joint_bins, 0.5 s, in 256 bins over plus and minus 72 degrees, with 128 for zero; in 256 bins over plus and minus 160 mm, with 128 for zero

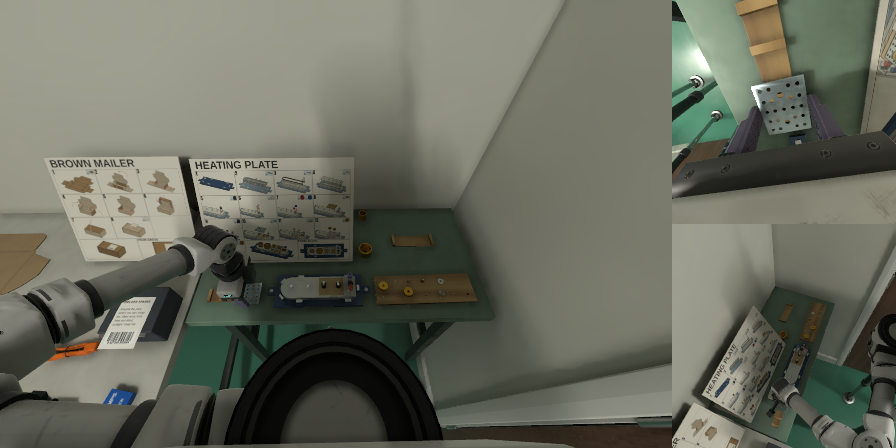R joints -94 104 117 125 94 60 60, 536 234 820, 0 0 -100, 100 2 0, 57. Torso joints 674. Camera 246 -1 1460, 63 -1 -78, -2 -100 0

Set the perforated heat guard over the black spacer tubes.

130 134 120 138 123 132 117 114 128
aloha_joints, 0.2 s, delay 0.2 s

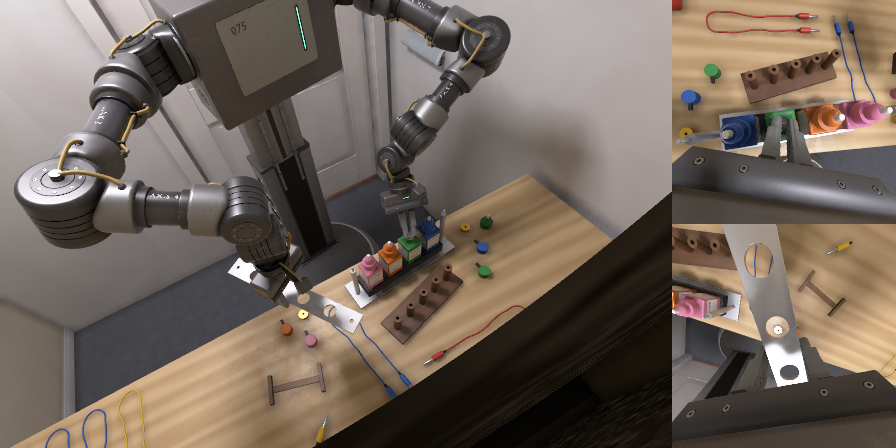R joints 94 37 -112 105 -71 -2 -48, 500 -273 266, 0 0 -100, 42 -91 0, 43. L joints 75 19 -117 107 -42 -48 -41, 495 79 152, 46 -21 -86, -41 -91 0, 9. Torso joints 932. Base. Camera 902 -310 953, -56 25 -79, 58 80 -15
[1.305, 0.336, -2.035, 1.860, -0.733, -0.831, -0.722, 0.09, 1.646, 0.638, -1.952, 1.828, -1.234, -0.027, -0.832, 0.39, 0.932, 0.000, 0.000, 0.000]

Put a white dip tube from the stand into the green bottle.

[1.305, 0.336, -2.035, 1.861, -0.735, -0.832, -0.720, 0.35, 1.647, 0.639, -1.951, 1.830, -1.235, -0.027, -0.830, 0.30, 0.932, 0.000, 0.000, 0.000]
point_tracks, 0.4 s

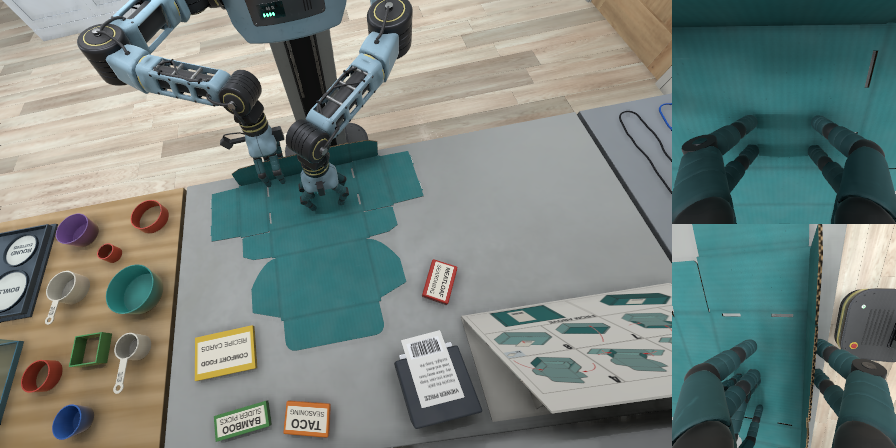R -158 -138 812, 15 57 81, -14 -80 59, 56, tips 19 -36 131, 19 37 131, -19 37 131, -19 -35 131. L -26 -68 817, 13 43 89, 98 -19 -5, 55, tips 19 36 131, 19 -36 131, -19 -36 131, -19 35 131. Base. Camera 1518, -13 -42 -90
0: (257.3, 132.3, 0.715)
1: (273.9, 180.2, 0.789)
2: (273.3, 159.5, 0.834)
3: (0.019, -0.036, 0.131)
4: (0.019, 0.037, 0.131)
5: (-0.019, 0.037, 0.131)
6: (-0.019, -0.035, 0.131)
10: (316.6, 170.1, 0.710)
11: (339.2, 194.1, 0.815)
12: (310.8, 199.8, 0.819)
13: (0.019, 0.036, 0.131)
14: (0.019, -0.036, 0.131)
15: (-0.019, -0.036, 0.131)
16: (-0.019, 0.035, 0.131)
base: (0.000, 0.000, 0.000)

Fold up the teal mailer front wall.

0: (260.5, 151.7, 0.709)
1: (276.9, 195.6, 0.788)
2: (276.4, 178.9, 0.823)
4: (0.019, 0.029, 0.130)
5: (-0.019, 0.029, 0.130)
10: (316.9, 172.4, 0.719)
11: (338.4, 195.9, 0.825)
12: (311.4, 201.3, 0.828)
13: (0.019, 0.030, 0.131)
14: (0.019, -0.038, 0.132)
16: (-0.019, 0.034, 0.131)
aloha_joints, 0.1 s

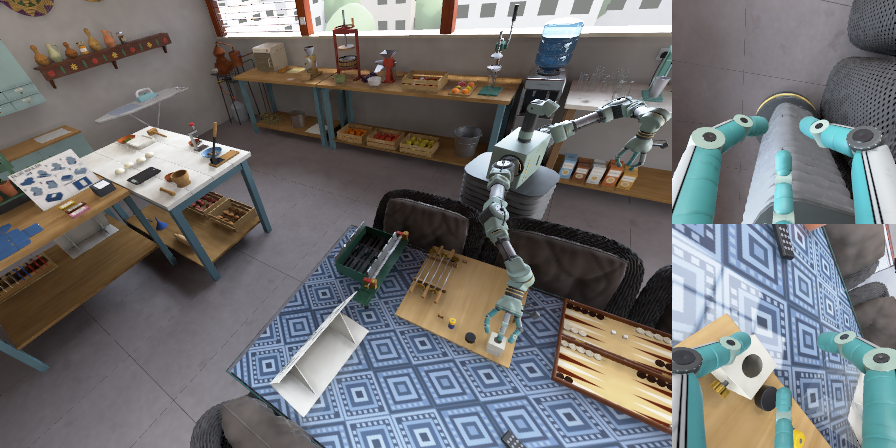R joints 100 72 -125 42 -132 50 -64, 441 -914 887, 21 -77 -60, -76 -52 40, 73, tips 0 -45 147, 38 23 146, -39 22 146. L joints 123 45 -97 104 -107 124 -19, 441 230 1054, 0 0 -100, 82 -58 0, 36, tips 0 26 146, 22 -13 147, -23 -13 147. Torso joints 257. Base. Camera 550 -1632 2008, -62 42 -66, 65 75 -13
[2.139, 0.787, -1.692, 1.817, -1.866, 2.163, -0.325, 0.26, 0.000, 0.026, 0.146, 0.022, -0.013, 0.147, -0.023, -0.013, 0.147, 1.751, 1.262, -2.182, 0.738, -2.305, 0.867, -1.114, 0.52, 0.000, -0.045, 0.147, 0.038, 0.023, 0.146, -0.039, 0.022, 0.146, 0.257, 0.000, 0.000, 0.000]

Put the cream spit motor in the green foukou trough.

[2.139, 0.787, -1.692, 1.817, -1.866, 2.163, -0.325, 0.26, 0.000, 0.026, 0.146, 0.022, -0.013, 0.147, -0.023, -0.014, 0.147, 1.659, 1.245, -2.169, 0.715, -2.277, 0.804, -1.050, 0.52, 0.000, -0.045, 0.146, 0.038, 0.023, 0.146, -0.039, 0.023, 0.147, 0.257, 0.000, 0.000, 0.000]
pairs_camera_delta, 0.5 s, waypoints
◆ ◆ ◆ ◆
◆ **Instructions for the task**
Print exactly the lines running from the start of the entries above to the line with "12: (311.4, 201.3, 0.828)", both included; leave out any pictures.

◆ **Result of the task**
joint_bins, 0.5 s, in 256 bins over plus and minus 72 degrees, with 128 for zero; in 256 bins over plus and minus 160 mm, with 128 for zero

R joints -94 104 117 125 94 60 60, 536 234 820, 0 0 -100, 100 2 0, 57. Torso joints 674. Camera 246 -1 1460, 63 -1 -78, -2 -100 0

Set the perforated heat guard over the black spacer tubes.

130 134 120 138 123 132 117 114 128
aloha_joints, 0.2 s, delay 0.2 s

R joints 94 37 -112 105 -71 -2 -48, 500 -273 266, 0 0 -100, 42 -91 0, 43. L joints 75 19 -117 107 -42 -48 -41, 495 79 152, 46 -21 -86, -41 -91 0, 9. Torso joints 932. Base. Camera 902 -310 953, -56 25 -79, 58 80 -15
[1.305, 0.336, -2.035, 1.860, -0.733, -0.831, -0.722, 0.09, 1.646, 0.638, -1.952, 1.828, -1.234, -0.027, -0.832, 0.39, 0.932, 0.000, 0.000, 0.000]

Put a white dip tube from the stand into the green bottle.

[1.305, 0.336, -2.035, 1.861, -0.735, -0.832, -0.720, 0.35, 1.647, 0.639, -1.951, 1.830, -1.235, -0.027, -0.830, 0.30, 0.932, 0.000, 0.000, 0.000]
point_tracks, 0.4 s

R -158 -138 812, 15 57 81, -14 -80 59, 56, tips 19 -36 131, 19 37 131, -19 37 131, -19 -35 131. L -26 -68 817, 13 43 89, 98 -19 -5, 55, tips 19 36 131, 19 -36 131, -19 -36 131, -19 35 131. Base. Camera 1518, -13 -42 -90
0: (257.3, 132.3, 0.715)
1: (273.9, 180.2, 0.789)
2: (273.3, 159.5, 0.834)
3: (0.019, -0.036, 0.131)
4: (0.019, 0.037, 0.131)
5: (-0.019, 0.037, 0.131)
6: (-0.019, -0.035, 0.131)
10: (316.6, 170.1, 0.710)
11: (339.2, 194.1, 0.815)
12: (310.8, 199.8, 0.819)
13: (0.019, 0.036, 0.131)
14: (0.019, -0.036, 0.131)
15: (-0.019, -0.036, 0.131)
16: (-0.019, 0.035, 0.131)
base: (0.000, 0.000, 0.000)

Fold up the teal mailer front wall.

0: (260.5, 151.7, 0.709)
1: (276.9, 195.6, 0.788)
2: (276.4, 178.9, 0.823)
4: (0.019, 0.029, 0.130)
5: (-0.019, 0.029, 0.130)
10: (316.9, 172.4, 0.719)
11: (338.4, 195.9, 0.825)
12: (311.4, 201.3, 0.828)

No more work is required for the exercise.